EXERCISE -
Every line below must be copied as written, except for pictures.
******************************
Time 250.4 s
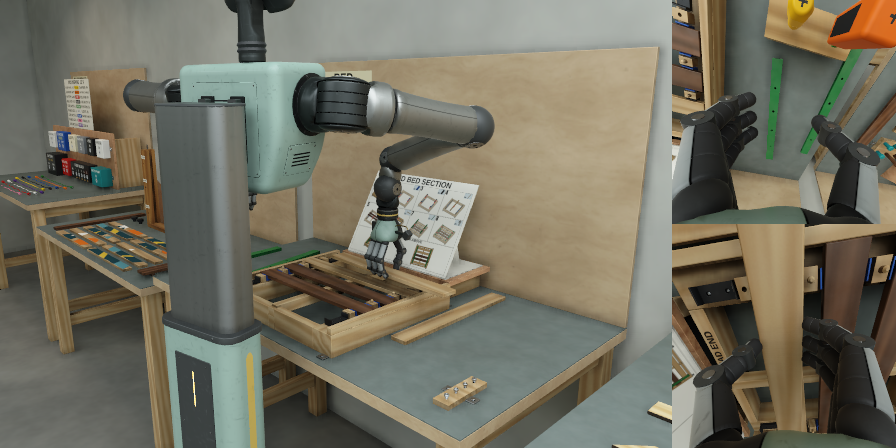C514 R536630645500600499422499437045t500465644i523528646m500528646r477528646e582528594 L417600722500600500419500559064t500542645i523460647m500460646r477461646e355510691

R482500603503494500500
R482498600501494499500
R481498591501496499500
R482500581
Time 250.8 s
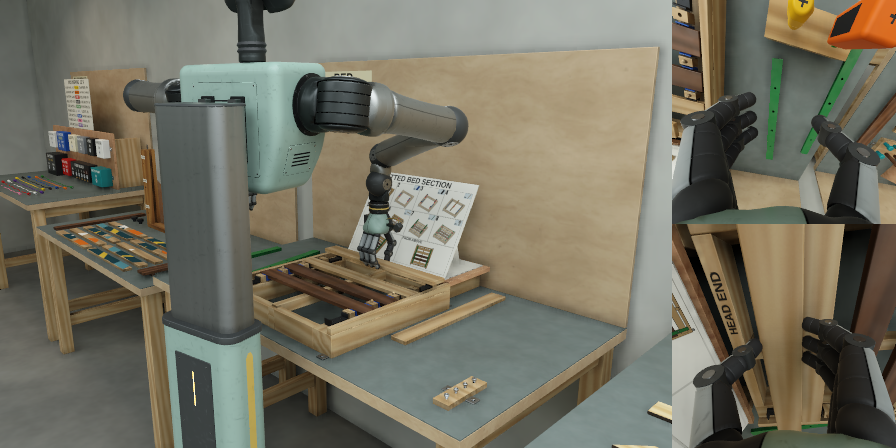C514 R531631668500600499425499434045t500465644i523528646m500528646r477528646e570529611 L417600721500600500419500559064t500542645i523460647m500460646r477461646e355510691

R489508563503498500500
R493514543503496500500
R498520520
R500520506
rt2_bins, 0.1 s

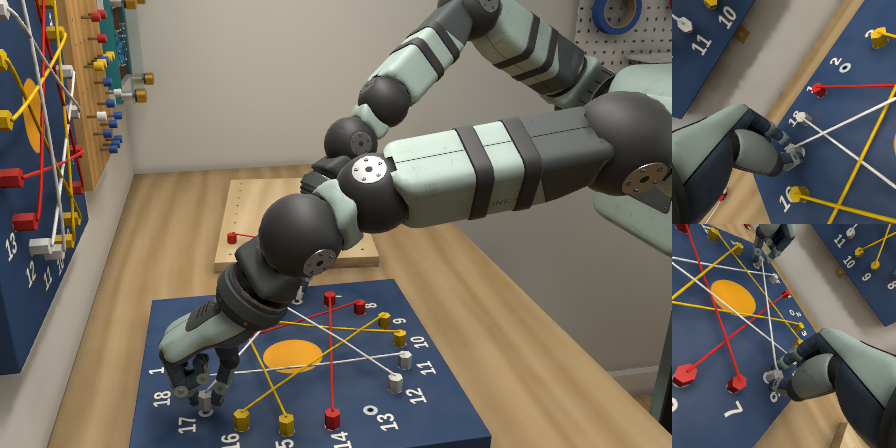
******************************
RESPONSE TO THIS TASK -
Time 250.4 s
C514 R536630645500600499422499437045t500465644i523528646m500528646r477528646e582528594 L417600722500600500419500559064t500542645i523460647m500460646r477461646e355510691

R482500603503494500500
R482498600501494499500
R481498591501496499500
R482500581
Time 250.8 s
C514 R531631668500600499425499434045t500465644i523528646m500528646r477528646e570529611 L417600721500600500419500559064t500542645i523460647m500460646r477461646e355510691

R489508563503498500500
R493514543503496500500
R498520520
R500520506
rt2_bins, 0.1 s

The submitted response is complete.